SOURCE : Cass Crim, 02 septembre 2014 n° 13-80665 (F-P+B+I).
Une société dont l’activité était de fournir une aide spécialisée aux personnes âgées, dépendantes ou handicapées, employait des aides à domicile, lesquelles, selon un planning établi par l’employeur, effectuaient, durant leur journée de travail, différents déplacements pour se rendre chez les clients de la société où ils effectuaient leurs interventions.
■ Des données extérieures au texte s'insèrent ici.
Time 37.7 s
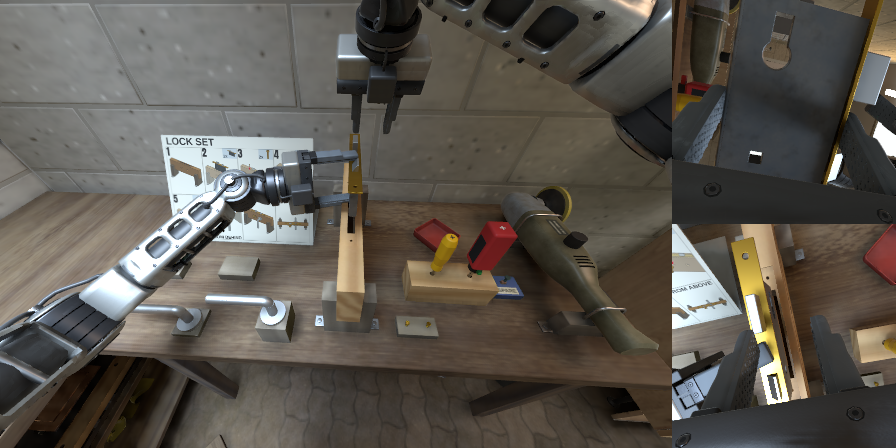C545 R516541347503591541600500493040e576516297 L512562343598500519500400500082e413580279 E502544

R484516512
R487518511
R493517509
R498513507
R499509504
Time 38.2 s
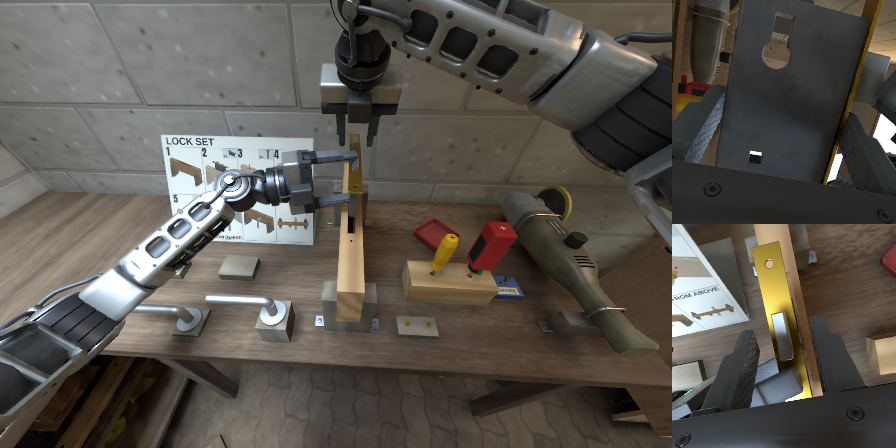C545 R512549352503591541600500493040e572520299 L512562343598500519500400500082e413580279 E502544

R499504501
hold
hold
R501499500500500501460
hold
Les services de l’inspection du travail effectuèrent des contrôles, l’un le 03 novembre 2010 et l’autre le 16 mars 2011, mettant en évidence que les heures de travail mentionnées sur les bulletins de paie des salariés correspondaient au temps de travail effectué au domicile des clients, mais ne tenaient pas compte du temps passé par les salariés à se déplacer du domicile d’un client à un autre.
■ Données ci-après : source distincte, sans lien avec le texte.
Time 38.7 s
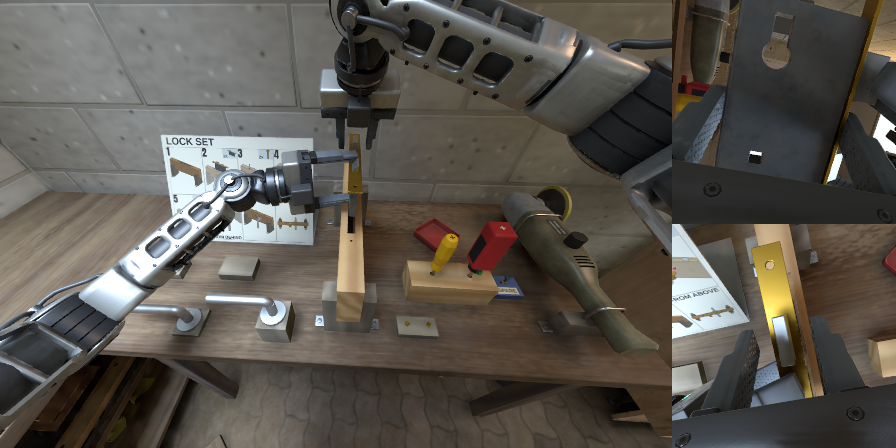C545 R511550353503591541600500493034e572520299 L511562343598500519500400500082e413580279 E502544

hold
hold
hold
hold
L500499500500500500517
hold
La société, malgré l’invitation renouvelée de l’inspection du travail à prendre en compte et à rémunérer comme temps de travail effectif les temps de trajets proprement dits effectués par les salariés pour se rendre d’un lieu de travail à un autre, a refusé de s’y soumettre, considérant pour sa part qu’il s’agissait d’un temps de pause qu’il n’y avait pas lieu de rémunérer.
Par suite, la société, ainsi que son dirigeant furent poursuivis au titre du délit de travail dissimulé.
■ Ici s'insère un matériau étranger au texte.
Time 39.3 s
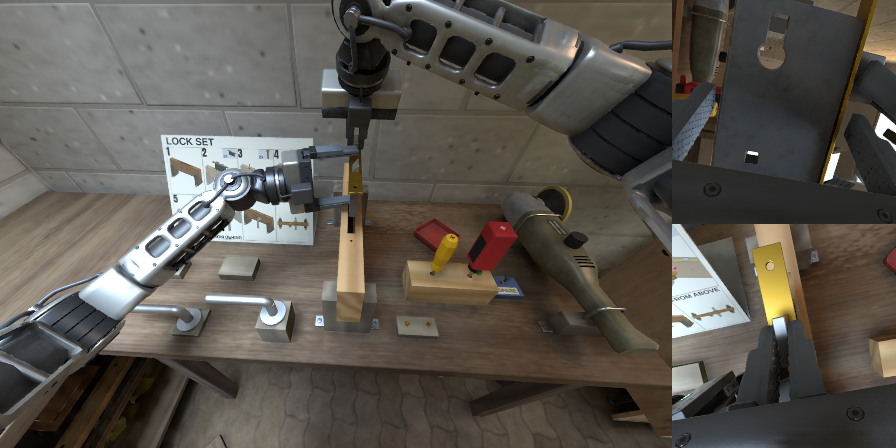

Si le Tribunal Correctionnel de PARIS les relaxait par un Jugement du 17 février 2012, la Cour d’Appel de PARIS, dans un Arrêt du 08 janvier 2013, va considérer la société et son dirigeant coupables du délit de travail dissimulé, en se fondant sur les dispositions de l’article L.3121-1 du Code du Travail, aux termes duquel la durée du temps de travail effectif est le temps pendant lequel le salarié est à la disposition de l’employeur et se conforme à ses directives sans pouvoir vaquer à des occupations personnelles.
La Cour d’Appel relevait en effet que le temps de déplacement professionnel entre le domicile d’un client et celui d’un autre client, au cours d’une même journée, constitue un temps de travail effectif et non un temps de pause, dès lors que les salariés ne sont pas soustraits, au cours de ces trajets, à l’autorité du chef d’entreprise et qu’en outre, l’intention coupable des prévenus se déduisait de leur refus persistant de se soumettre à la législation en vigueur, malgré deux rappels de l’inspection du travail.
Ensuite de cette décision, les prévenus se pourvoient en Cassation.
A l’appui de leur pourvoi, ils prétendent que les déplacements étaient payés à raison d’un euro par déplacement et que la plage de temps existant entre deux interventions constituait un temps de pause puisque les salariés de la société n’avaient aucun compte à leur rendre et ne se trouvaient pas à la disposition de leur employeur durant cette période, faisant en outre remarquer que les plannings étaient organisés par l’employeur en tenant compte des convenances des salariés et étaient espacés de plusieurs heures, ce qui permettait aux salariés de rentrer chez eux, de vaquer à leurs occupations personnelles et d’organiser leur emploi du temps à leur guise, sans avoir à rendre compte à leur employeur.
L’employeur basait son pourvoi sur les dispositions de l’article L.3121-4 du Code du Travail, lequel disposait, à l’époque, que le temps de déplacement professionnel pour se rendre sur le lieu d’exécution du contrat de travail n’est pas un temps de travail effectif.
L’employeur considérait donc que ce texte n’opèrerait aucune distinction selon la nature des déplacements professionnels.
Mais la Chambre Criminelle, dans l’Arrêt précité du 02 septembre 2014, ne va pas suivre les prévenus dans leur interprétation des textes.
Considérant au contraire que les dispositions de l’article L.3121-4 du Code du Travail ne sont pas applicables en l’espèce, la Cour de Cassation valide l’argumentation de la Cour d’Appel en ce qu’elle a considéré que le temps de déplacement professionnel entre le domicile d’un client et celui d’un autre au cours d’une même journée constitue un temps de travail effectif et non pas un temps de pause, dès lors que les salariés ne sont pas soustraits au cours de ces trajets à l’autorité du chef d’entreprise, de sorte qu’elle rejette le pourvoi formé, considérant les prévenus coupables du délit de travail dissimulé.
Cette décision de la Chambre Criminelle corrobore la position prise par la Chambre Sociale : les dispositions de l’article L3121-4 du Code du Travail ne sont applicables qu’aux situations où le salarié part ou arrive à son domicile.